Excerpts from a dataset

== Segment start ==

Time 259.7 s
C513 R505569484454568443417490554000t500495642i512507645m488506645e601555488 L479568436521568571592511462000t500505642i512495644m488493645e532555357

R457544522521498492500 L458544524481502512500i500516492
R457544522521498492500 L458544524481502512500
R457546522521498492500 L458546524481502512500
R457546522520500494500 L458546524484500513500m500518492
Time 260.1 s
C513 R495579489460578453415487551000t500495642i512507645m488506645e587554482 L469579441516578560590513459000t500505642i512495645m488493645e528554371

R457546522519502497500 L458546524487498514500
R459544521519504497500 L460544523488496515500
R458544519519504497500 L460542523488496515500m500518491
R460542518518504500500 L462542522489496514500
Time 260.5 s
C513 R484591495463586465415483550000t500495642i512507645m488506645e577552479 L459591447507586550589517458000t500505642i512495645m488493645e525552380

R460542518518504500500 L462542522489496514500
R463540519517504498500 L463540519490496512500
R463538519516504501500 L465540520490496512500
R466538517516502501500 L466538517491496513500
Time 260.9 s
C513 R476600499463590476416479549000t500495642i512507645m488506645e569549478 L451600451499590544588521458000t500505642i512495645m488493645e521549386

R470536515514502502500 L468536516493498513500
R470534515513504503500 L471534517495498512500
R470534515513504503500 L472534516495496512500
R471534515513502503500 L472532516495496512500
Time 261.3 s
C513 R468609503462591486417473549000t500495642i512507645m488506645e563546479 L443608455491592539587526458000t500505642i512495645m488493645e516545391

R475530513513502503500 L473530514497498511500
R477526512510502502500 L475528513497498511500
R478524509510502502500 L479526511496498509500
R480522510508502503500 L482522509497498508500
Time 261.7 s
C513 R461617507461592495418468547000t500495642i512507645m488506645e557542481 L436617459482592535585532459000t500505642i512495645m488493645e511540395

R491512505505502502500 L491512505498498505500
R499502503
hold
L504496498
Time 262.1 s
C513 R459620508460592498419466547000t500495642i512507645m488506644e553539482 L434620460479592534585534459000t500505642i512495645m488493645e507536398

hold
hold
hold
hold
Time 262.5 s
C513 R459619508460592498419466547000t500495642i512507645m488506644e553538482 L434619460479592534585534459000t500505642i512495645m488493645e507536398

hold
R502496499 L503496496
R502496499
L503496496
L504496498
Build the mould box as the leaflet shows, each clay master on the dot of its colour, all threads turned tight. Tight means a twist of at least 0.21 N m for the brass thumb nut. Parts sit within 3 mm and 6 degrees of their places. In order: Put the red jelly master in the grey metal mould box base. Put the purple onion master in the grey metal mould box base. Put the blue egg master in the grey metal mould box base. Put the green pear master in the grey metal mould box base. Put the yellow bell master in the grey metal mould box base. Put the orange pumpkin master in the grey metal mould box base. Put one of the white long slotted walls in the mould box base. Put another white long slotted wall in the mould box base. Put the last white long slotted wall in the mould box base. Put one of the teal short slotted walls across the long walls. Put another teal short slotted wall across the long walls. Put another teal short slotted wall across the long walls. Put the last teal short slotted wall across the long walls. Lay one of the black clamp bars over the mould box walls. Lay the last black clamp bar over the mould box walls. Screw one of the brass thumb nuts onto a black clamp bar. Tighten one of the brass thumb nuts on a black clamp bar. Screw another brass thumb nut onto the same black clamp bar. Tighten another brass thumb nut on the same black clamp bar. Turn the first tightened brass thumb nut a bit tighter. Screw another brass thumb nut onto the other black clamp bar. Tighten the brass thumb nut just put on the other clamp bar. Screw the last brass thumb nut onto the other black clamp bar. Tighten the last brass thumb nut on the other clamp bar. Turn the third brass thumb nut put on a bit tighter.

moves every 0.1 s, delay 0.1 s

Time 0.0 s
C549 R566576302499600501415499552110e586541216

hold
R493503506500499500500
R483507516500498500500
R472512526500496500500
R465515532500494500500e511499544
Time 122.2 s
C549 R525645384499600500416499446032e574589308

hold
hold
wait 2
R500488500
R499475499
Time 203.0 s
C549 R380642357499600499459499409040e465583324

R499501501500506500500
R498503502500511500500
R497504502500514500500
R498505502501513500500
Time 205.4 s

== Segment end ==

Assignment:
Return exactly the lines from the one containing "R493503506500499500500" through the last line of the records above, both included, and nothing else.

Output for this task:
R493503506500499500500
R483507516500498500500
R472512526500496500500
R465515532500494500500e511499544
Time 122.2 s
C549 R525645384499600500416499446032e574589308

hold
hold
wait 2
R500488500
R499475499
Time 203.0 s
C549 R380642357499600499459499409040e465583324

R499501501500506500500
R498503502500511500500
R497504502500514500500
R498505502501513500500
Time 205.4 s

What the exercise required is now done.